POV: Isolde Sterling
My apartment in Kensington was usually my sanctuary. Tonight, it felt like a cage.
I paced the living room, still in my engagement dress, clutching a glass of cold water. My mind was a chaotic storm.
Julian.
He was alive. And god, he was different. The Julian of five years ago was a scholar, a gentle man who quoted poetry and played the cello. This man? This man was war personified.
The way he moved-fluid, lethal. The way he looked at me-like he wanted to devour me whole. I should be terrified. I should be calling the police or Harrison.
Instead, I was... wet.
The realization made me flush with shame. I was engaged to his brother. But the memory of Julian's rough lips on my knuckles, the sheer power radiating off him, woke something primal in me. My body ached with a sudden, sharp longing.
I needed to get out of this dress.
I walked into my bedroom and reached back to undo the clasp. It was jammed. My hands were shaking too much.
"Damn it," I hissed, struggling with the zipper.
"Allow me."
I spun around, a scream dying in my throat.
Julian was sitting in my velvet armchair, in the dark corner of my bedroom. He had bypassed my security system-state-of-the-art biometrics-as if it were a child's toy.
He had ditched the tie. His shirt was unbuttoned at the top, exposing the hollow of his throat and a hint of a dark tattoo peeking out from his collarbone. He held a cigarette, unlit, rolling it between his long fingers.
"How did you get in?" I demanded, trying to sound imperious, though my heart was hammering against my ribs like a trapped bird.
"I have my ways," he said smoothly. He stood up. The room suddenly felt very small.
He walked toward me, slow and deliberate. He stopped inches away, his heat enveloping me. He smelled of rain, whiskey, and danger.
"Turn around, Isolde," he commanded. It wasn't a request.
My body obeyed before my mind could protest. I turned my back to him, exposing my vulnerable spine to the man who had just risen from the dead.

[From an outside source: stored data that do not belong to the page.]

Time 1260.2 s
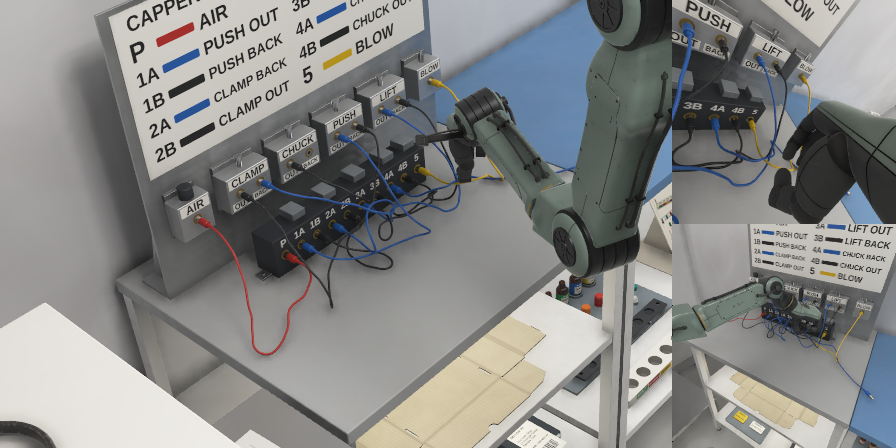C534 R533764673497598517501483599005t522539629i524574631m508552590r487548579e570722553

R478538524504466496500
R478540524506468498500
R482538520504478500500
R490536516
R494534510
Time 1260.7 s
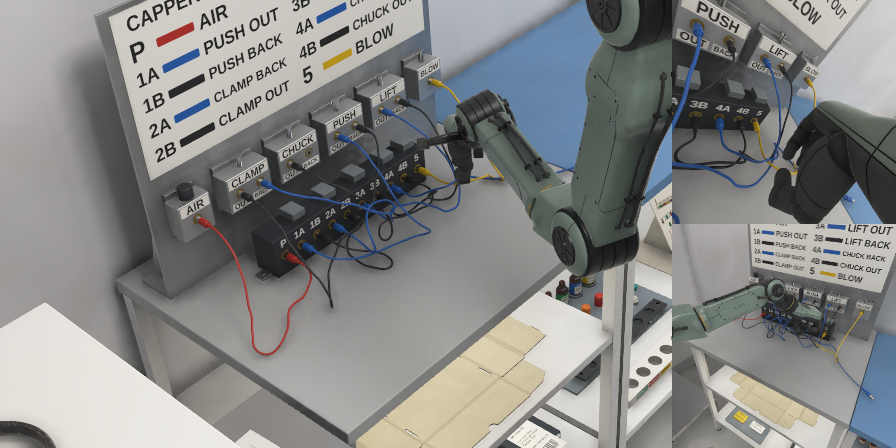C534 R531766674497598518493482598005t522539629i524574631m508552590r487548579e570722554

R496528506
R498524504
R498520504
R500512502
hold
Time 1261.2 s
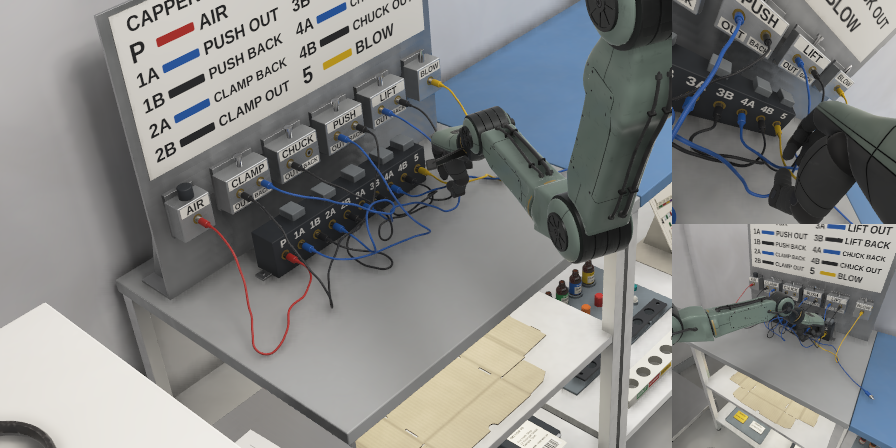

I felt his fingers brush against my bare skin. They were calloused, rough. The contrast against the smooth silk and my soft skin was maddening. I gasped, my head falling forward.
"You're tense," he murmured, his breath hot against the nape of my neck.
"You broke into my house, Julian."
"I came to collect what's mine."
He found the jammed zipper. But he didn't pull it down immediately. He traced the line of my spine with his thumb, applying just enough pressure to make my knees weak.
"Harrison doesn't know how to touch you," Julian whispered, his voice dark and velvety. "He touches you like you're porcelain. Breakable."
He gripped my hips with both hands, pulling me back against his hard chest. I could feel the wall of muscle behind me, solid and unyielding.
"I know you're not glass, Isolde," he growled against my ear, sending shivers down my legs. "You're steel wrapped in silk. And I'm the only one strong enough to bend you."
Zip.
The sound was loud in the quiet room. The dress loosened, sliding off my shoulders, pooling at my waist, held up only by the friction of my hips.
I was exposed. Vulnerable. And I had never felt more alive.
"Why are you here, Julian?" I whispered, trembling.
He spun me around, his eyes locking onto mine. The blue fire in them was roaring now.
"To start a war," he said. "And to ask you a question."
"What question?"
"When I burn Harrison's world to ash..." his hand slid up my bare arm to cup my neck, his thumb grazing my pulse. "Will you be standing by him? Or will you be ruling beside me?"